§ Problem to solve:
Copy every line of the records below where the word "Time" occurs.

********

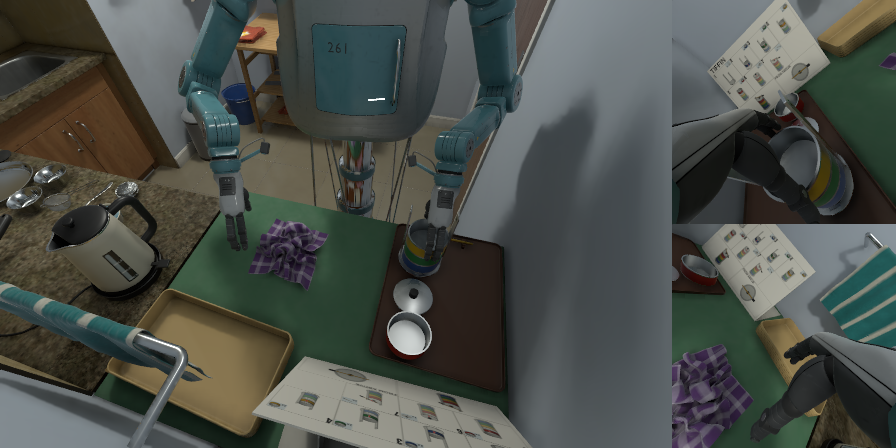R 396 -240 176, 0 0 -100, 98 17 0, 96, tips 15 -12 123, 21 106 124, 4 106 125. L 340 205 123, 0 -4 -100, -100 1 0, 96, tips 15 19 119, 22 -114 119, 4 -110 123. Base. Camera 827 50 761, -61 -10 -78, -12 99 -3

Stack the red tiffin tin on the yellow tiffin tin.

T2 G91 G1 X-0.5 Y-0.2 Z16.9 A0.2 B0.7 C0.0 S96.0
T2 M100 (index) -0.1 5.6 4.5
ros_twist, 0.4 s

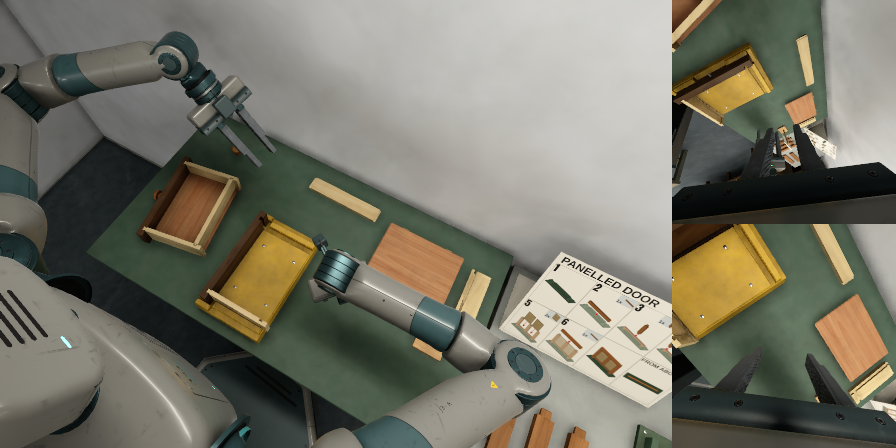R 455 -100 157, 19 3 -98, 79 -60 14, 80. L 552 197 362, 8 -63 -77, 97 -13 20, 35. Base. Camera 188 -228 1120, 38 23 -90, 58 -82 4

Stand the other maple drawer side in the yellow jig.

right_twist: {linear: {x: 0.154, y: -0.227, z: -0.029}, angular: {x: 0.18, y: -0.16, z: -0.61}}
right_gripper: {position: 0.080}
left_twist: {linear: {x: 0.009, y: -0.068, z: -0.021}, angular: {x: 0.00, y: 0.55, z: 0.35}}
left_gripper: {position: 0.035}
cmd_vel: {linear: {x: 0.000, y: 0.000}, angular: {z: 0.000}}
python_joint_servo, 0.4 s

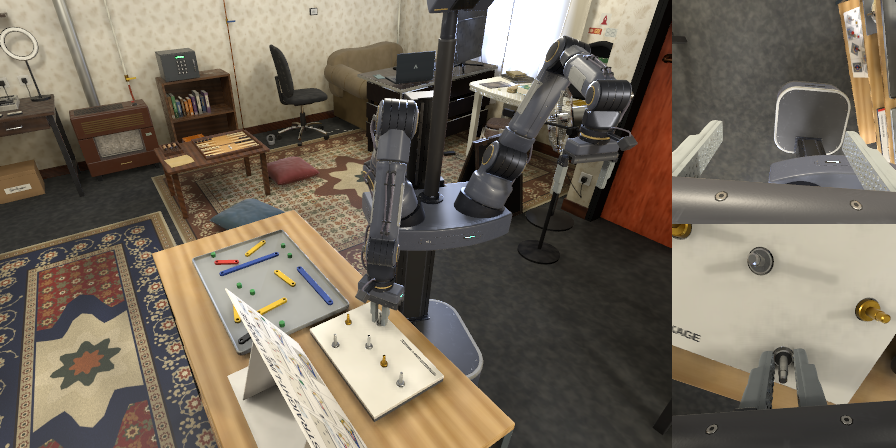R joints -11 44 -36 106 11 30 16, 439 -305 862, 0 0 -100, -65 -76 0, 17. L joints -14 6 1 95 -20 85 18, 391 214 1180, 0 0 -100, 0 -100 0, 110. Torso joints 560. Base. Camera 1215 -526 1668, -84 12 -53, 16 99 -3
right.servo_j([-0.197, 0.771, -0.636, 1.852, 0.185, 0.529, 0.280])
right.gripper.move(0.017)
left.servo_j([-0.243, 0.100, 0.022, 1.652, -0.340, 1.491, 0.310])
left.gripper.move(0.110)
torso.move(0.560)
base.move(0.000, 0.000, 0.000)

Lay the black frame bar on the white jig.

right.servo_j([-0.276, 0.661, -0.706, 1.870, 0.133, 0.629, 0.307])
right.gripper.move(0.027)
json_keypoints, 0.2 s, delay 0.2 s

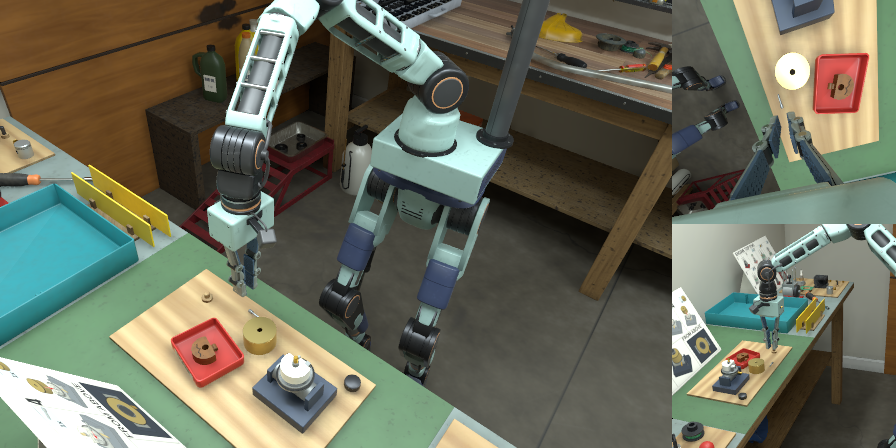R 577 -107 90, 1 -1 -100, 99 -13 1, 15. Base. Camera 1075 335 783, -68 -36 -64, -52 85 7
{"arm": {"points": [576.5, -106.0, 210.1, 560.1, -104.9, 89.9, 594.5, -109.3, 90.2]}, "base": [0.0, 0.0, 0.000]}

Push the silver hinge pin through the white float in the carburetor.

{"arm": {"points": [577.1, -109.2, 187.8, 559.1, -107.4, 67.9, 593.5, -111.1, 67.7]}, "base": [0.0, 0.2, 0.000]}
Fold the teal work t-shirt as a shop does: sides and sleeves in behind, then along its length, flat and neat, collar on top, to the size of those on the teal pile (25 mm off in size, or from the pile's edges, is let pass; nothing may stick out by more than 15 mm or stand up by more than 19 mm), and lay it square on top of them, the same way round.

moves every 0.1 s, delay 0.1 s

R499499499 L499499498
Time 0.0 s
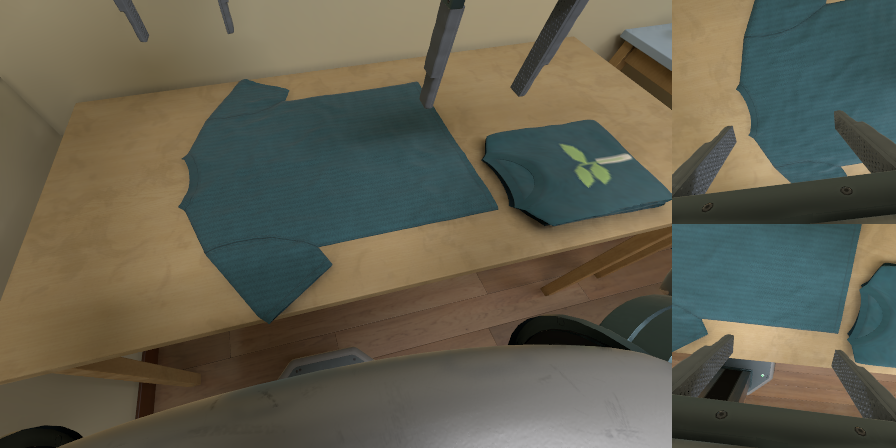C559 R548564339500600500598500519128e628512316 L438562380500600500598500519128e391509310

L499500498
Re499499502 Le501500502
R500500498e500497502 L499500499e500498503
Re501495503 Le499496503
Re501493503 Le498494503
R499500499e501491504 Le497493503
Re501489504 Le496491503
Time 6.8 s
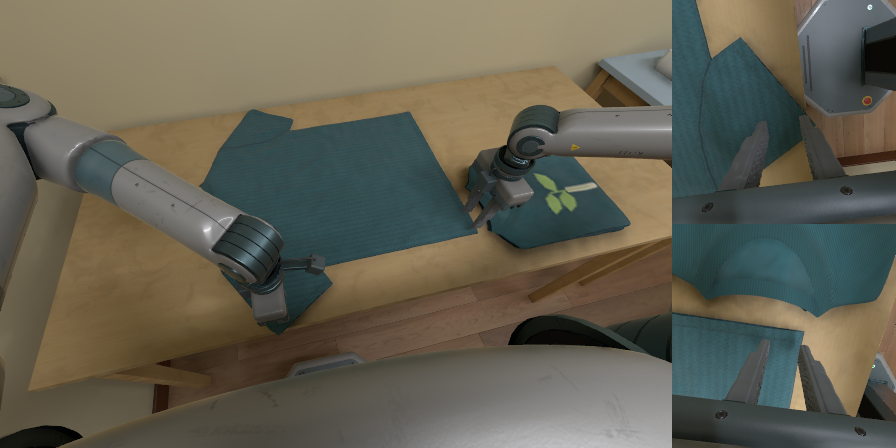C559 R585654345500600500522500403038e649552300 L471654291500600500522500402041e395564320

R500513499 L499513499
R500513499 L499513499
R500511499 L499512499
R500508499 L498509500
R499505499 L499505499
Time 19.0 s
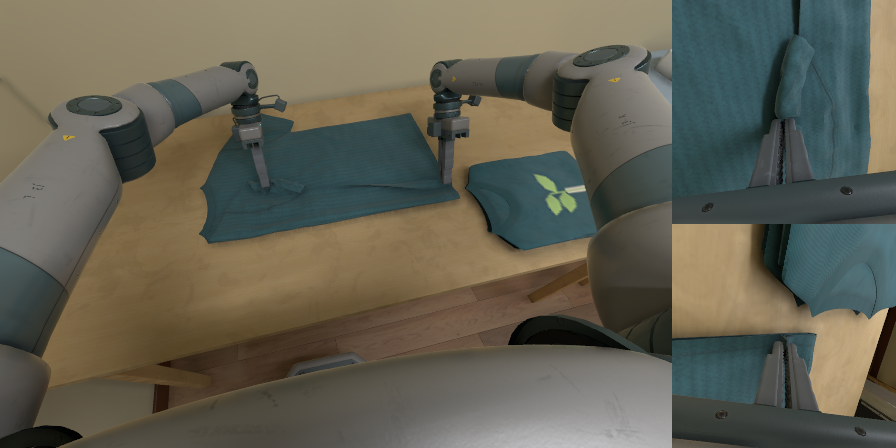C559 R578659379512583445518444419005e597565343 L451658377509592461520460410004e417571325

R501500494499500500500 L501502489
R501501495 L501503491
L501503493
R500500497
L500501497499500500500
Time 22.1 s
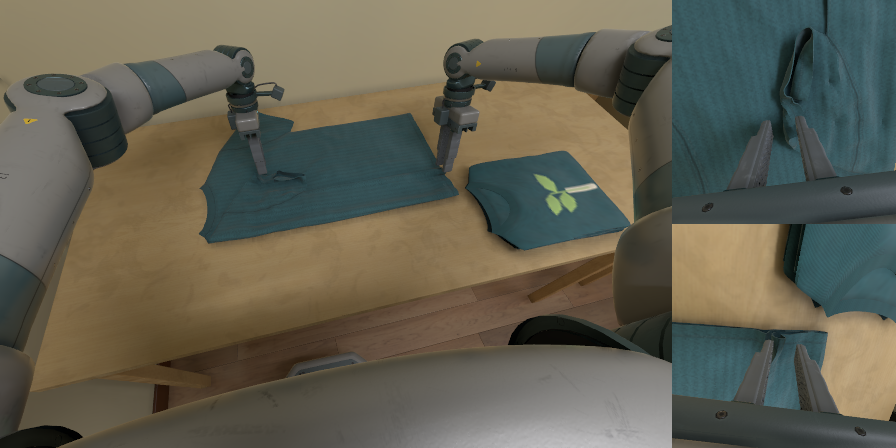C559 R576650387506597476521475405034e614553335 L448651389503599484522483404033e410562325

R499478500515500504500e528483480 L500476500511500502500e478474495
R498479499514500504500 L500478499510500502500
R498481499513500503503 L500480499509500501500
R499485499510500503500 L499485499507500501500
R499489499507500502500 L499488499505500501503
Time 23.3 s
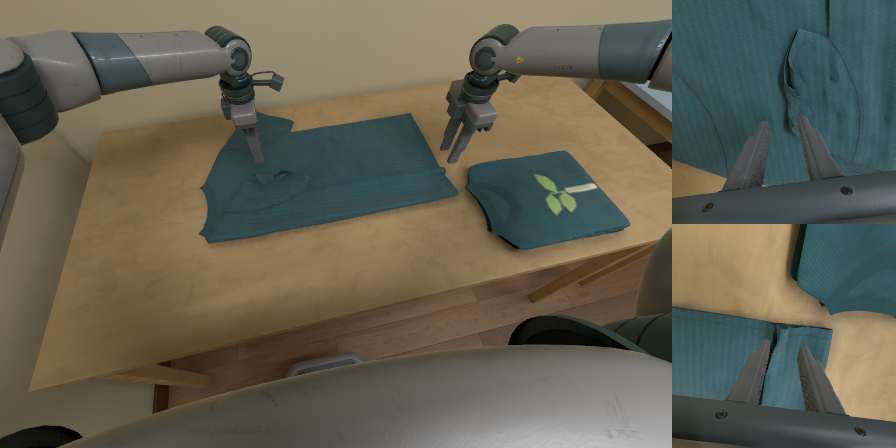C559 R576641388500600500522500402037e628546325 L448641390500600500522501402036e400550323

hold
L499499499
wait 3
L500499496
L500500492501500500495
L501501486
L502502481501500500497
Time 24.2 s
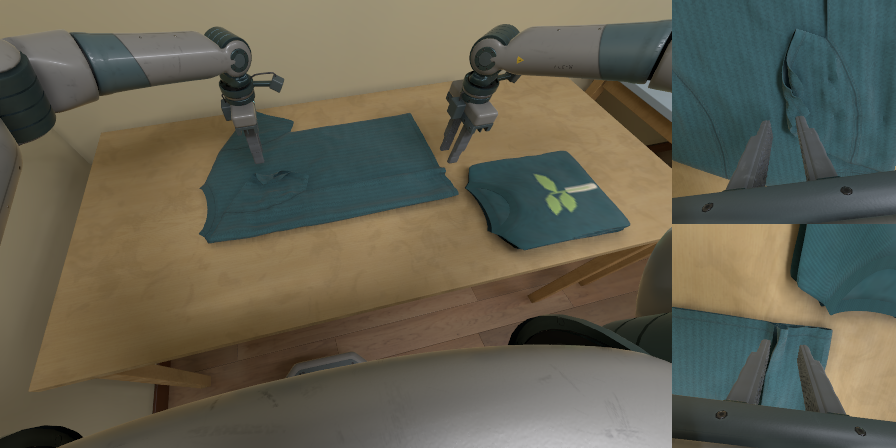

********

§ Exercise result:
Time 0.0 s
Time 6.8 s
Time 19.0 s
Time 22.1 s
Time 23.3 s
Time 24.2 s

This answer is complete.